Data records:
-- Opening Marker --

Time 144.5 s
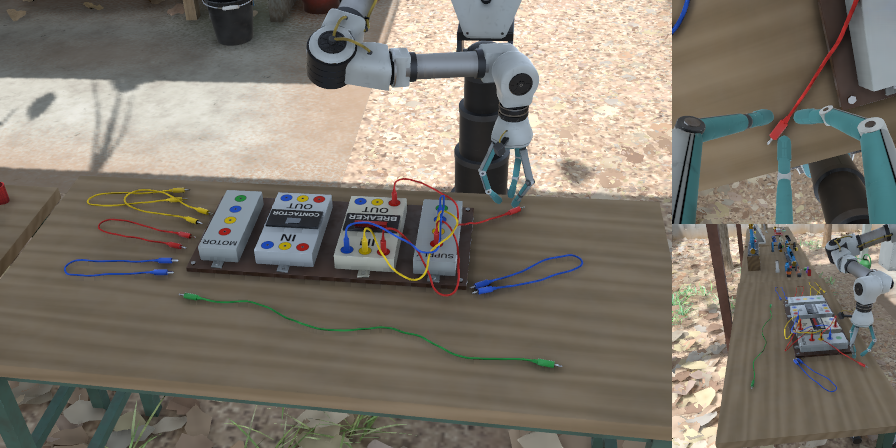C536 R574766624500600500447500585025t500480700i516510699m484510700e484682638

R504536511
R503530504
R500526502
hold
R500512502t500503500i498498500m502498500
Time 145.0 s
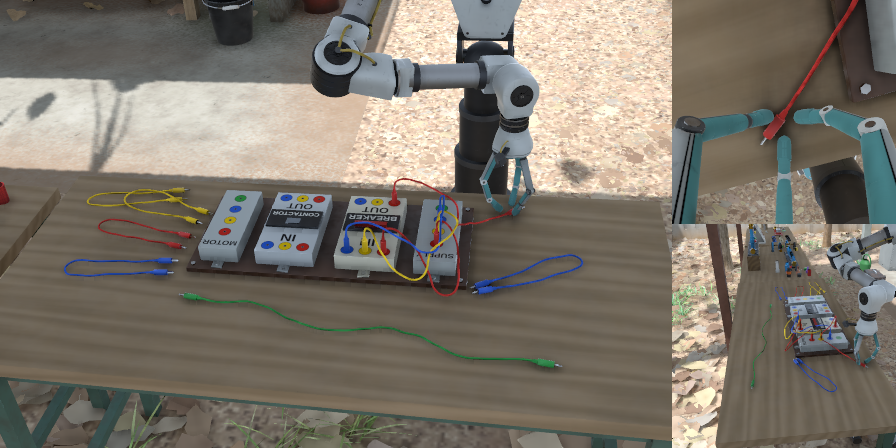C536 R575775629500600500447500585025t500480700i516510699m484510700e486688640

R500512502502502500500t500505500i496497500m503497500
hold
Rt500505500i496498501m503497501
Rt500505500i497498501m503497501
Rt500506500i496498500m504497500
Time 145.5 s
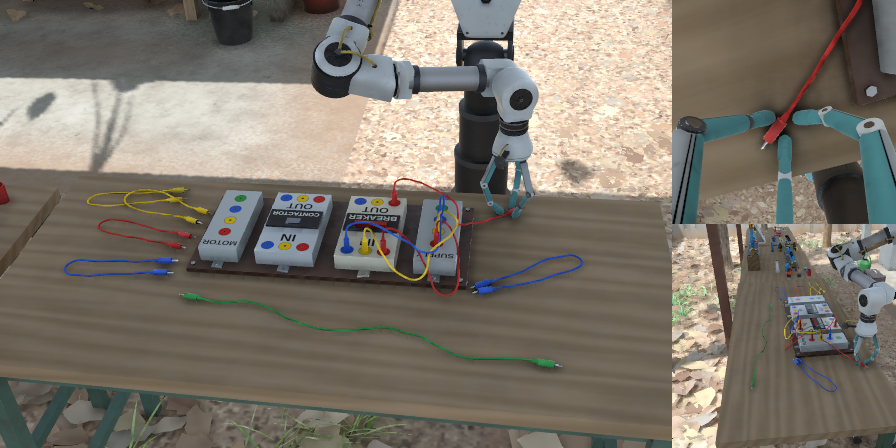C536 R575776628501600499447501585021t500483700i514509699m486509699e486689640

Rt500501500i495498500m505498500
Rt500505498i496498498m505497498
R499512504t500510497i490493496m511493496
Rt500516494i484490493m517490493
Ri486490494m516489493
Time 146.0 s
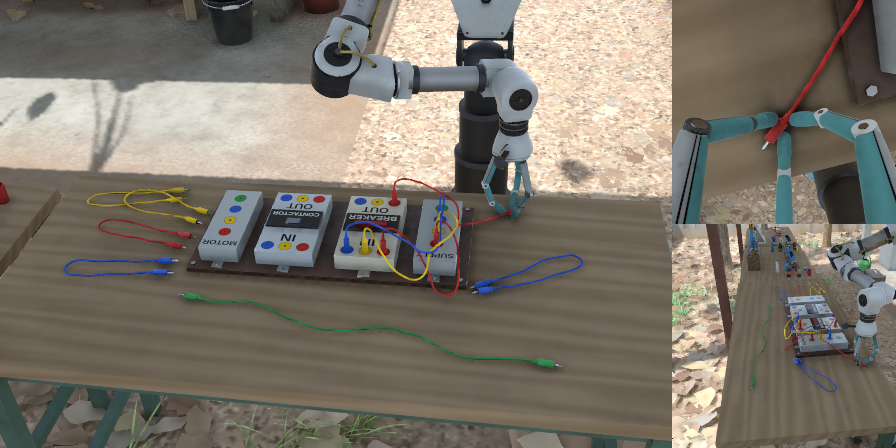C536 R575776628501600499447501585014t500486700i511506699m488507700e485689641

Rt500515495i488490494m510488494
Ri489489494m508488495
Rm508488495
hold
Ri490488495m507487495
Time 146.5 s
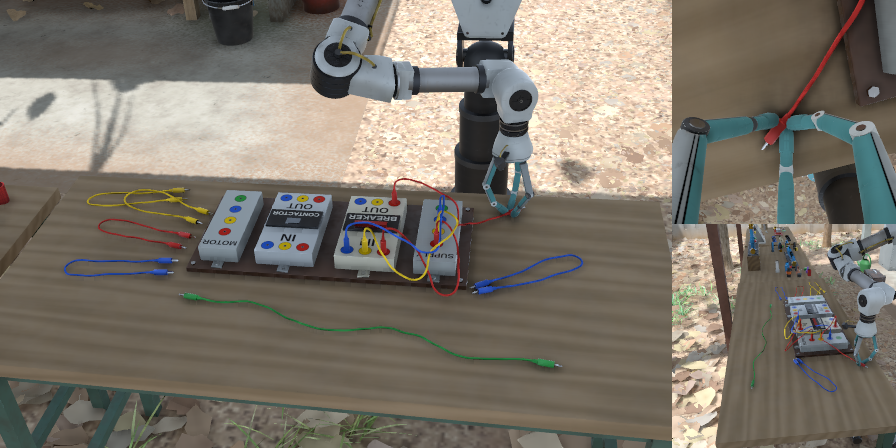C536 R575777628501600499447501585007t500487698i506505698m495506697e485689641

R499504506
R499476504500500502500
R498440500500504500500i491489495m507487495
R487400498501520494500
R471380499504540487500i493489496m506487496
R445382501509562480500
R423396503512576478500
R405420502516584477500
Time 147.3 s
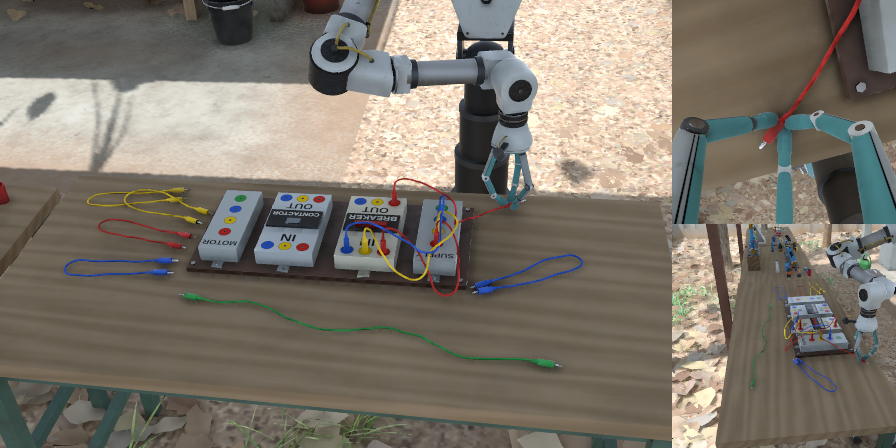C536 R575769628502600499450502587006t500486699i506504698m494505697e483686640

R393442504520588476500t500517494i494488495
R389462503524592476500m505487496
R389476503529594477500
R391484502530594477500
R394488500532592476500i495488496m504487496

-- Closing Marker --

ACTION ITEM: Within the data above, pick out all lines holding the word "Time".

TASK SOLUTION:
Time 144.5 s
Time 145.0 s
Time 145.5 s
Time 146.0 s
Time 146.5 s
Time 147.3 s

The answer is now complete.